Hi all. I don't really feel like talking to anyone in real life about this as am feeling very emotional. I woke up at 4.30 this morning and cried silently so partner didn't wake!
I am 10 weeks pregnant with first baby. Not very close to my family, DP very close to his.
Ever since we told them (very early, regretting this now), DP's family are non stop. I haven't got the energy to go into the whole situation but basically I am feeling like DP is prioritising their feelings over mine.
Firstly, I asked his Mother and Sister not to buy anything yet as it is bad luck (and if anything does happen, I don't want them lumbered with baby stuff). This has been completely ignored. The sister brought a pram over that she managed to get for free from facebook, "ideal as a spare" she said.
MIL has been buying vests, babygrows, socks. We went into town yesterday for a coffee and she happened to notice a baby boutiqe next door, she went in and bought booties and a hat.
I am not ungrateful, it is lovely that they want to help out so much but I just feel that I am being ignored.
SIL told me I must breastfeed when baby is born - I had already decided that I will try and know it is not always possible but thanks for the added pressure.
They dragged me out for a long forest walk when I was feeling very sick and tired (I have had constant nausea for 3 weeks). MIL was picking fights all day with DP - just the way she is, moaning about this, that and the other. Saying that we have to get married before the baby is born. The last thing I want to do right now is plan a fucking wedding.
Yesterday as we were walking towards the end of the forest walk DP turned to me and said " You were really rude to my Mother earlier" I was shocked and asked when.
He was referring to earlier in the day when we had planned to go for breakfast together (staying in a caravan for weekend), I was starving hungry and feeling sick so said I would be happy to make something in caravan so I could eat sooner, MIL insisted we all go out to local cafe. When we got there they only took cash and we only had cards with us. MIL said not to worry and that she had enough for a couple of coffees.
She kept asking me if I wanted to go back to caravan for breakfast or have our walk first then go for lunch. I could see that everyone wanted to go on the walk etc so said it was fine and I would wait for lunch, she asked me about 4 more times, and SIL asked a further 2 or 3. I snapped in the end and said I am fine.
They are exhausting me, constantly telling me how I will look after this baby, that they hope I wont be one of those mother's that don't let people round to see the baby straight away.
I spoke to DP to ask him to tell them to calm down and give me some space and he said they are just excited.

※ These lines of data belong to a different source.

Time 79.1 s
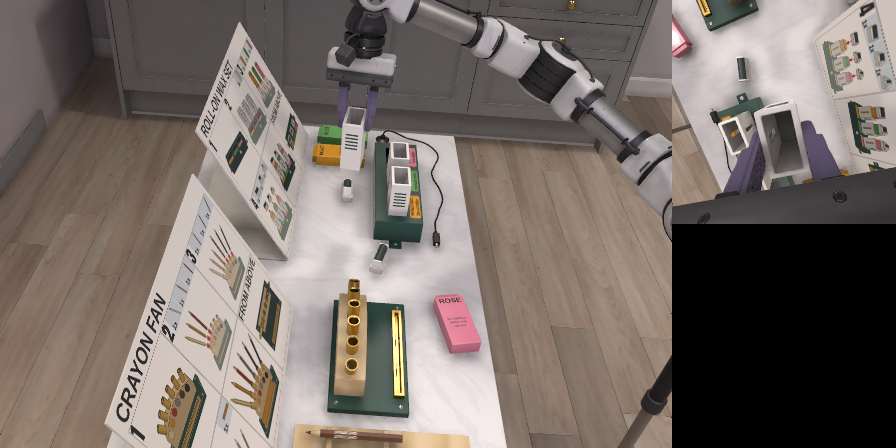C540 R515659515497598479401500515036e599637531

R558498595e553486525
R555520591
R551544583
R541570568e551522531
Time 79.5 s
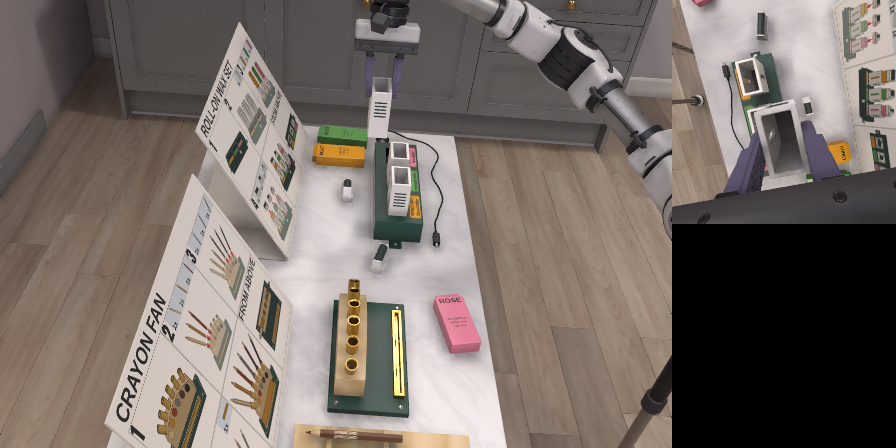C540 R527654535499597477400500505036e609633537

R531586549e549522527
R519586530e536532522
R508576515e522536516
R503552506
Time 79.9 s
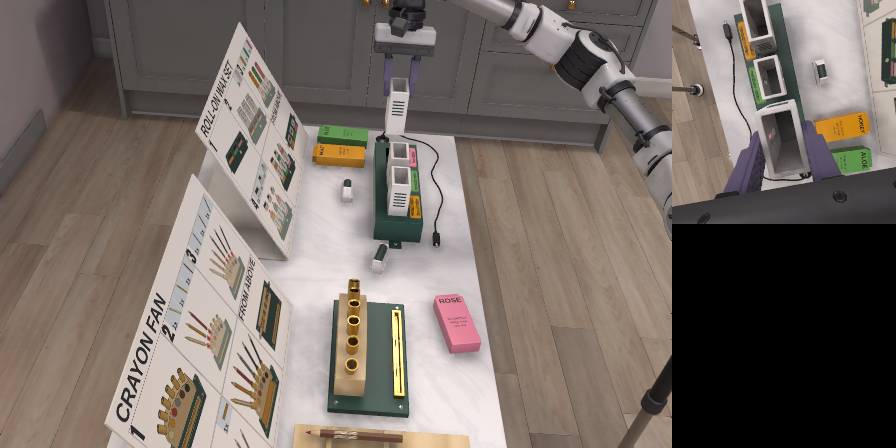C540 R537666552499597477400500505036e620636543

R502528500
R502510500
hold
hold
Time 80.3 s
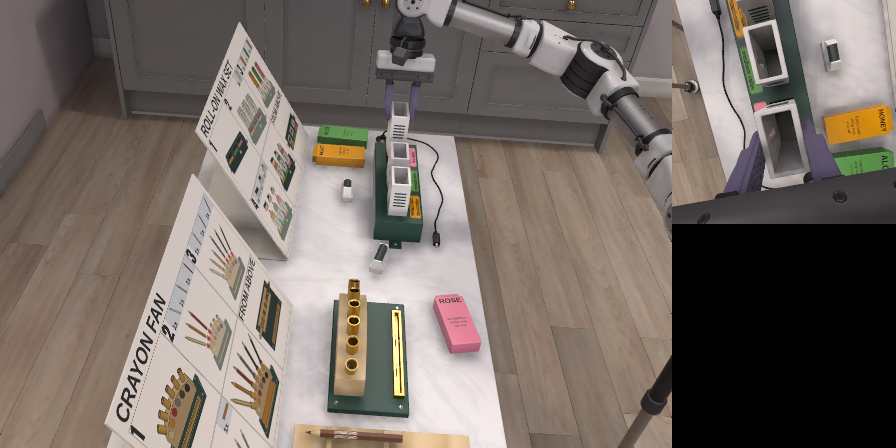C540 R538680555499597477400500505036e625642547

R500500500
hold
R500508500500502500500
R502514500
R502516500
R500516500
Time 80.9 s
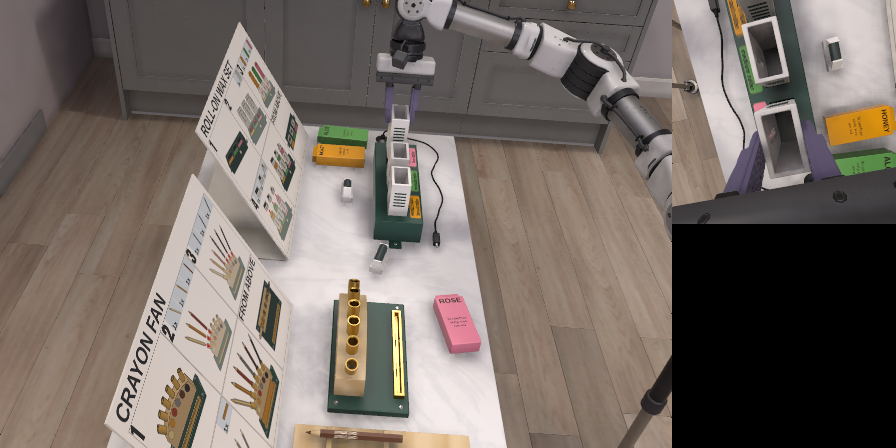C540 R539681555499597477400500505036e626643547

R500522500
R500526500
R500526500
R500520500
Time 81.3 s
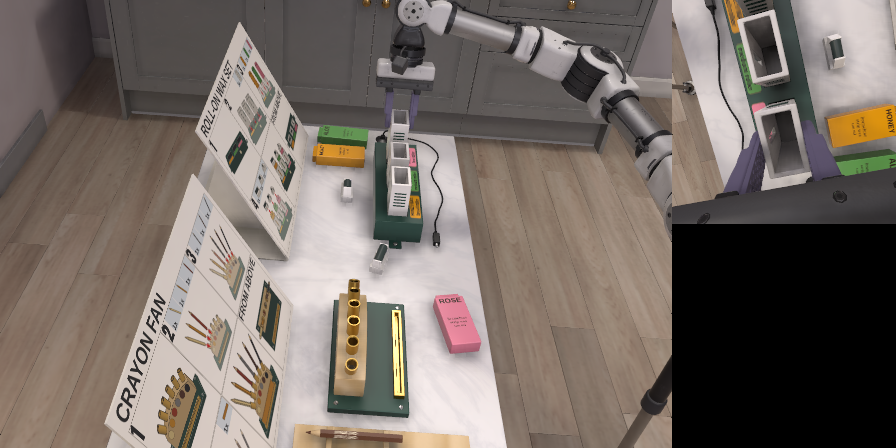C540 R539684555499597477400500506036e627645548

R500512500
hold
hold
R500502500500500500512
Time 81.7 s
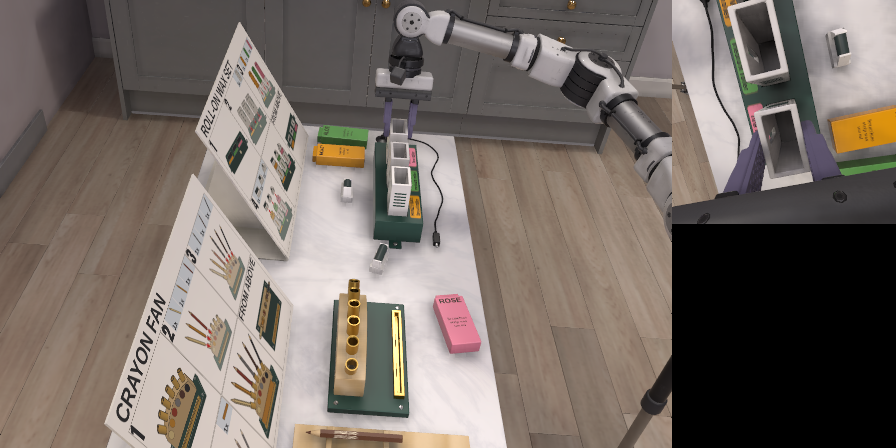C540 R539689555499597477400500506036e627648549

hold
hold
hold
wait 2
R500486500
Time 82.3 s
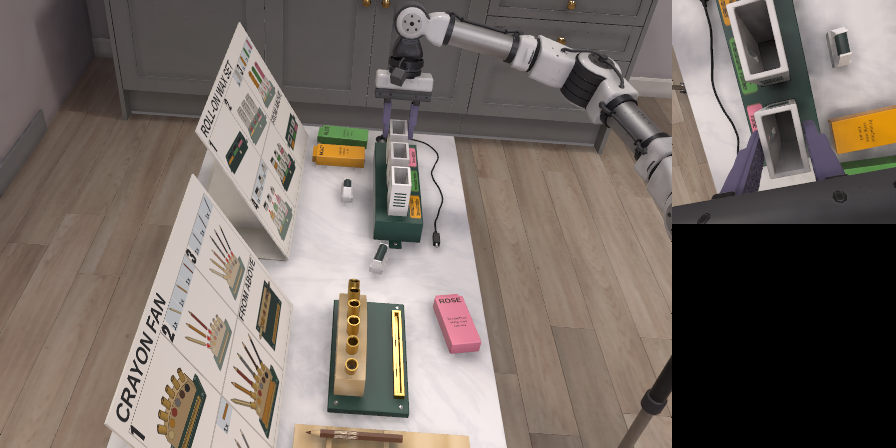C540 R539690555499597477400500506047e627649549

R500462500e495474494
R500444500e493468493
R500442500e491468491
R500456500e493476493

Then he has a go, saying I am being rude which results in me crying on the bloody walk.
I feel so weak and sad. The thought of giving birth has been completely tarnished with visions of them grabbing the baby as soon as it comes out. I feel on my own and feel like no one has my back.
I feel that DP is a useless prick who never puts me first and I just want out.
Please tell me your stories of over bearing in laws and how you coped?
I am not even 12 weeks and it's already too much. I cried on the way into work today too.
There is so so much more but I dont want to be outed.